Ticket 2860 - Unable to run sacct on new system, permission denied
Summary: Unable to run sacct on new system, permission denied
Status: RESOLVED INFOGIVEN
Alias: None
Product: Slurm
Classification: Unclassified
Component: Accounting (show other tickets)
Version: 15.08.7
Hardware: Linux Linux
: 3 - Medium Impact
Assignee: Tim Wickberg
QA Contact:
URL:
Depends on:
Blocks:
 
Reported: 2016-06-27 11:42 MDT by Jeff White
Modified: 2016-06-27 12:36 MDT (History)
0 users

See Also:
Site: Washington State University
Slinky Site: ---
Alineos Sites: ---
Atos/Eviden Sites: ---
Confidential Site: ---
Coreweave sites: ---
Cray Sites: ---
DS9 clusters: ---
Google sites: ---
HPCnow Sites: ---
HPE Sites: ---
IBM Sites: ---
NOAA SIte: ---
NoveTech Sites: ---
Nvidia HWinf-CS Sites: ---
OCF Sites: ---
Recursion Pharma Sites: ---
SFW Sites: ---
SNIC sites: ---
Tzag Elita Sites: ---
Linux Distro: ---
Machine Name:
CLE Version:
Version Fixed:
Target Release: ---
DevPrio: ---
Emory-Cloud Sites: ---


Attachments

Note You need to log in before you can comment on or make changes to this ticket.
Description Jeff White 2016-06-27 11:42:45 MDT
I am working on getting XDMod running which uses sacct.  On this system I cannot run sacct for some reason:

$ sacct --verbose
sacct: Jobs eligible from Sun Jun 26 00:00:00 2016 - Now
sacct: Accounting storage SLURMDBD plugin loaded with AuthInfo=(null)
sacct: error: slurmdbd: Sending DbdInit msg: Access/permission denied
sacct: error: Problem talking to the database: Access/permission denied

This works on every other system I have.  It is running munge, has the correct key, and has the exact same version of Slurm as working systems (it fact it was deployed by SaltStack which /forces/ systems to be in identical states).  I haven't found anything in any logs that shows anything useful as to why this system is giving a permission error.  In fact, nothing Slurmy seems to be working:

$ sinfo 
sinfo: error: slurm_receive_msg: Zero Bytes were transmitted or received
slurm_load_partitions: Zero Bytes were transmitted or received

Any ideas?
Comment 1 Tim Wickberg 2016-06-27 11:59:27 MDT
This looks an awful lot like a munge key mismatch. Can you check that munge has been restarted on the new host after installing the cluster key?
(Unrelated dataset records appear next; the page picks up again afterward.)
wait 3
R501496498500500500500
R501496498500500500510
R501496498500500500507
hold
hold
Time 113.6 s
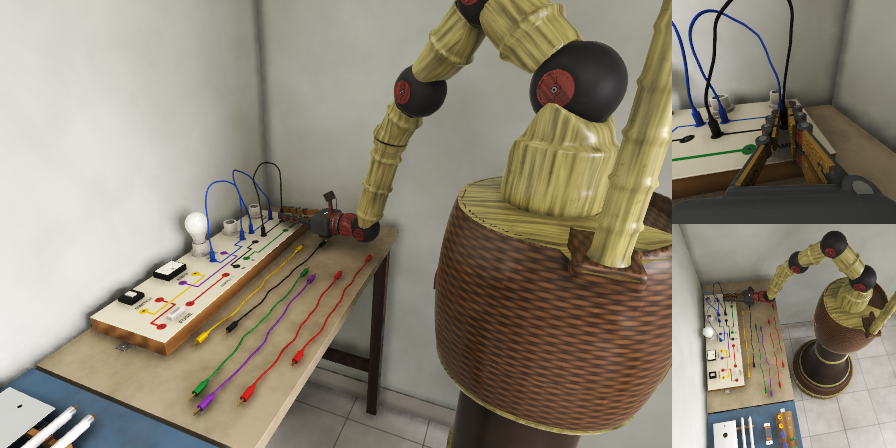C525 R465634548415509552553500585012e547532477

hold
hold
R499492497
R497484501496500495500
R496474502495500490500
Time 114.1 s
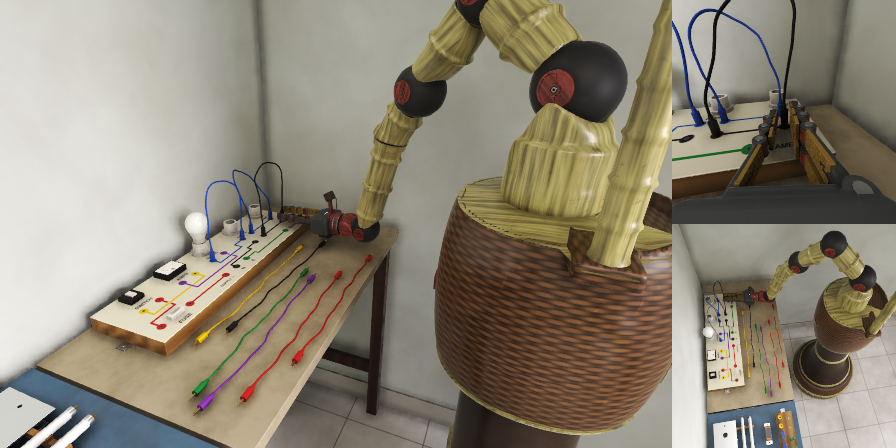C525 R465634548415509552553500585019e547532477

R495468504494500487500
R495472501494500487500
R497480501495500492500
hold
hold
I think you'll see the same message if the clocks are out of sync on the systems by more than a minute.

There should be some log messages in slurmdbd / slurmctld that would narrow down the issue - can you test and provide those from the same time as your failed commands?
Comment 2 Jeff White 2016-06-27 12:36:31 MDT
You had it with the clock sync comment.  Looks like we lost access to our NTP server and this new host was the only one off enough to cause a problem.  From what I can see Slurm and munge don't log this as an error.